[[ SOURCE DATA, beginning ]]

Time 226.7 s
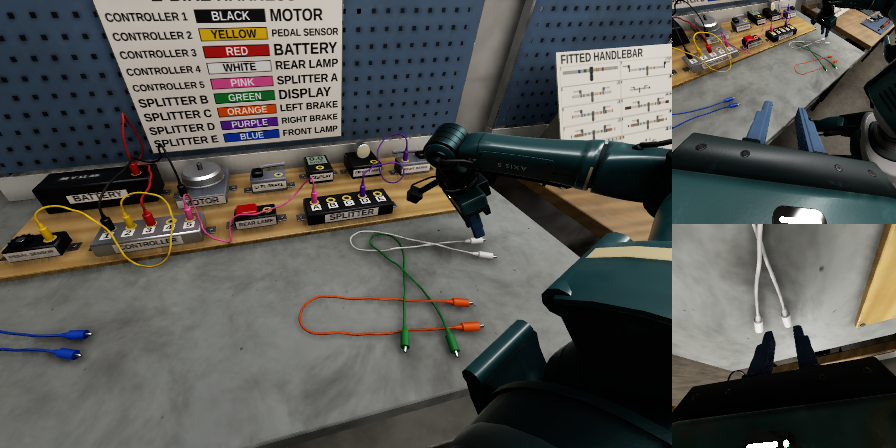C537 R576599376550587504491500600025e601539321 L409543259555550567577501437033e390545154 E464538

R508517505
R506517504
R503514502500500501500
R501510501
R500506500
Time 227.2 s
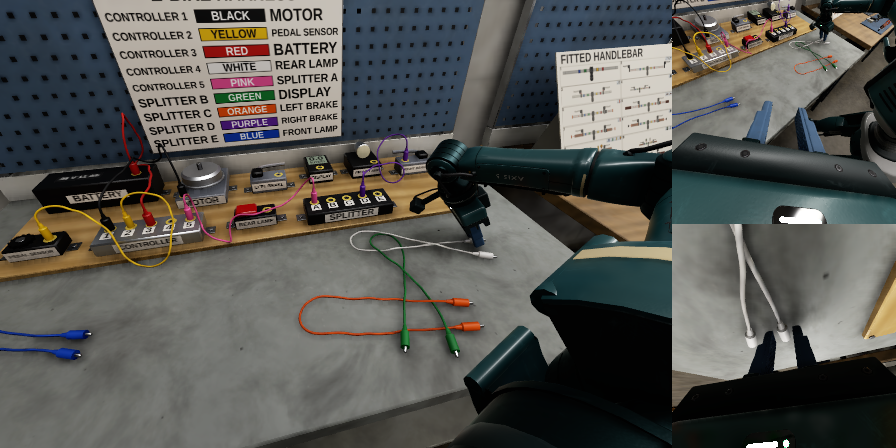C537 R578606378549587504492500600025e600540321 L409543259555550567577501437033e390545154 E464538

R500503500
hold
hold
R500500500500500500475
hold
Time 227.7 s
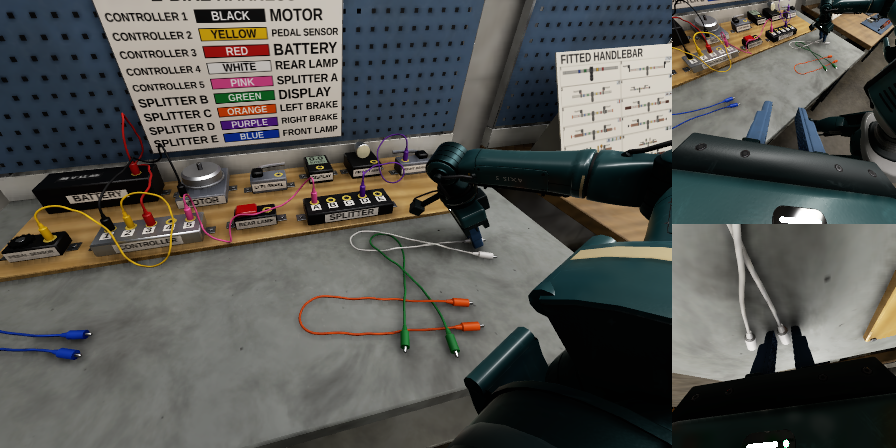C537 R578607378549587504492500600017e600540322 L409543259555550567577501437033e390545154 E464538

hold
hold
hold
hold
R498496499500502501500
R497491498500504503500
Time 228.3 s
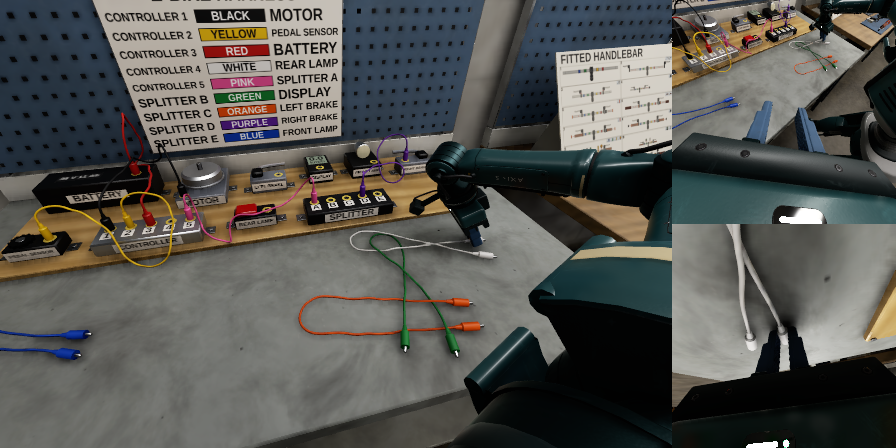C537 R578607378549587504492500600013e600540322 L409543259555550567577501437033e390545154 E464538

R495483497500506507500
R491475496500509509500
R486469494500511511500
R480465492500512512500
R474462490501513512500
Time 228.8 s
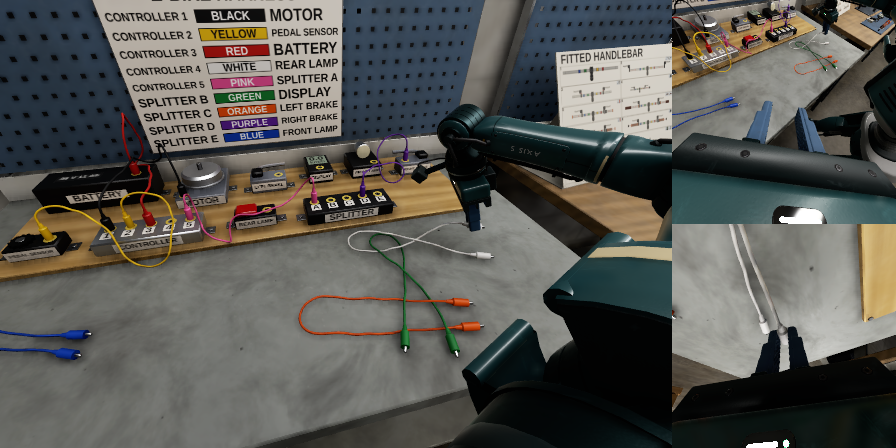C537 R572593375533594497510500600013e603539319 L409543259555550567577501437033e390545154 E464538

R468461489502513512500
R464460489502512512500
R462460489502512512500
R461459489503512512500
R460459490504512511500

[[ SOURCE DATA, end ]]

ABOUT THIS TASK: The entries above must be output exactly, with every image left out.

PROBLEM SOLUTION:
Time 226.7 s
C537 R576599376550587504491500600025e601539321 L409543259555550567577501437033e390545154 E464538

R508517505
R506517504
R503514502500500501500
R501510501
R500506500
Time 227.2 s
C537 R578606378549587504492500600025e600540321 L409543259555550567577501437033e390545154 E464538

R500503500
hold
hold
R500500500500500500475
hold
Time 227.7 s
C537 R578607378549587504492500600017e600540322 L409543259555550567577501437033e390545154 E464538

hold
hold
hold
hold
R498496499500502501500
R497491498500504503500
Time 228.3 s
C537 R578607378549587504492500600013e600540322 L409543259555550567577501437033e390545154 E464538

R495483497500506507500
R491475496500509509500
R486469494500511511500
R480465492500512512500
R474462490501513512500
Time 228.8 s
C537 R572593375533594497510500600013e603539319 L409543259555550567577501437033e390545154 E464538

R468461489502513512500
R464460489502512512500
R462460489502512512500
R461459489503512512500
R460459490504512511500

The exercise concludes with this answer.